Library support in a nutshell
We can provide:
- This research guide with resources, contact information, other details
- Consultation with library staff on Northeastern-licensed platforms and datasets for mining and analysis
- Annual payment for membership in HathiTrust
- Negotiation with vendors to include general text mining provision in licenses for library resources
Unfortunately, we cannot generally provide:
- Licensing for individual text mining projects -- generally, the researcher needs to negotiate the license directly with the vendor, unless the vendor requests addendum to the library-wide license
- Additional payments for data to enable text mining -- the library is not funded for this activity
- Secure storage for vendor data (this is sometimes possible, but depends on the case, so we cannot guarantee it)
- Guarantees on enforcing user behavior and handling of vendor data
Featured resource: Constellate
Constellate is the text analytics service from the not-for-profit ITHAKA - the same people who brought you JSTOR and Portico. It is a platform for teaching, learning, and performing text analysis using the world’s leading archival repositories of scholarly and primary source content.
Text & data mining of library subscription databases
This site is intended to support to members of the Northeastern University community interested in text/data mining resources.
For researchers interested in using the Libraries’ subscription content for the purposes of text or data mining, here are some things you should know. The process can sometimes be a little arcane, so if you have any questions, please contact us -- we are here to help!
You may need a librarian’s assistance. Many publishers and vendors such as Thomson Reuters, EBSCO, and ProQuest restrict automated data scraping and large scale access to their journal articles and databases. They believe doing so is necessary to protect their copyright, so that end users do not abuse their subscription privileges by mass downloading and sharing with others who have not paid for a subscription. They also want to avoid heavy loads on their systems. We can help you contact publishers in order to gain access.
It might take some time. Text and data mining is sometimes negotiated with publishers on a case-by-case basis. Other University offices may be involved, and it may take weeks or months to work out terms with vendors. Some cases go relatively quickly, but many do not. Be sure to build this extra time into your research schedule.
Negotiations with publishers are mostly handled by the researcher. Librarians can help you make initial contact with vendors, but sometimes the responsibility to communicate with the vendor and acquire the data falls to you, the researcher. Depending on the contract, if you are asked to represent or be liable for the University, you will want to consult with the University Office of General Counsel. In some cases, vendors may ask for an addendum to the existing library license -- we will happily work with you in those cases.

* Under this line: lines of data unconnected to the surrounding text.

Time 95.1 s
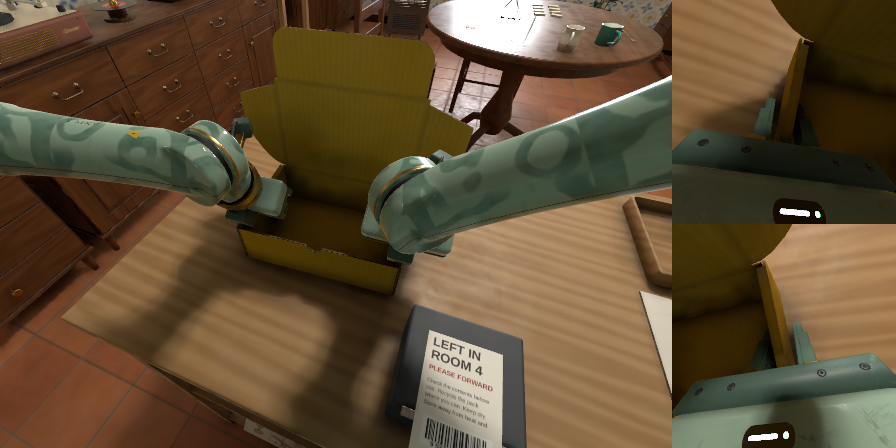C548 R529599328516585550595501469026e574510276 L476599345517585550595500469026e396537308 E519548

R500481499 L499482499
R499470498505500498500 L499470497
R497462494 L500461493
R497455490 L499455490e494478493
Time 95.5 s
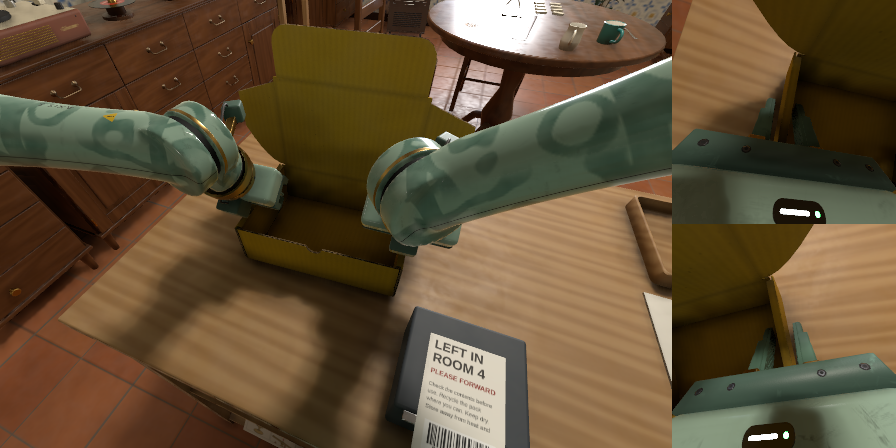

It might cost you money (and resources). Only a few of our current vendor contracts include text or data mining access as part of the general license, and there is often a data preparation fee, though we are advocating on researchers' behalf to wherever possible include text and data mining access into our licenses with minimal additional fees. However, depending on the vendor, one time time access can cost thousands of dollars. Writing expected costs into grant proposals is a good way to ensure access.
You will need to have your own data storage provisions and tools. Depending on the license and level of security needed, the Library's Digital Repository Service may be available. Your license may require storage on a secure server (that is, not your laptop or desktop!) If your license requires high security, you may need to contact Research Computing for guidance, and/or establish access to the University's High Performance Computing Center.
Most TDM licenses allow for access only to Northeastern researchers. If you are working with colleagues from other institutions, it’s likely that each institution will need to seek access to the content through their individual libraries.
All licenses prohibit use of the files for any project to create another database or for any commercial uses.
Most require that you delete the files after your project is completed unless your grant requires that the files be deposited in a repository. You will need to clarify this with the data provider if you have special grant requirements.
For certain types of text mining research, Open Access journals and repositories can be good alternatives. Publishers such as Hindawi, PLoS, and BioMed Central welcome text mining and reuse of their content, as do some institutional and subject repositories such as PubMed Central.
We are continuing to advocate for the inclusion of text mining rights in our licenses, so if there are particular vendors in which you are interested, please let us know.
Adapted from text used by Indiana University - Bloomington Libraries, with thanks to Stacy Konkiel for providing the text.
Word of advice
Generally, it's a bad idea to use automated means to scrape or download large amounts of data from any database to which the library subcribes. If a database provider allows text mining, they will want to provide the data for you in a secure manner with which they are comfortable.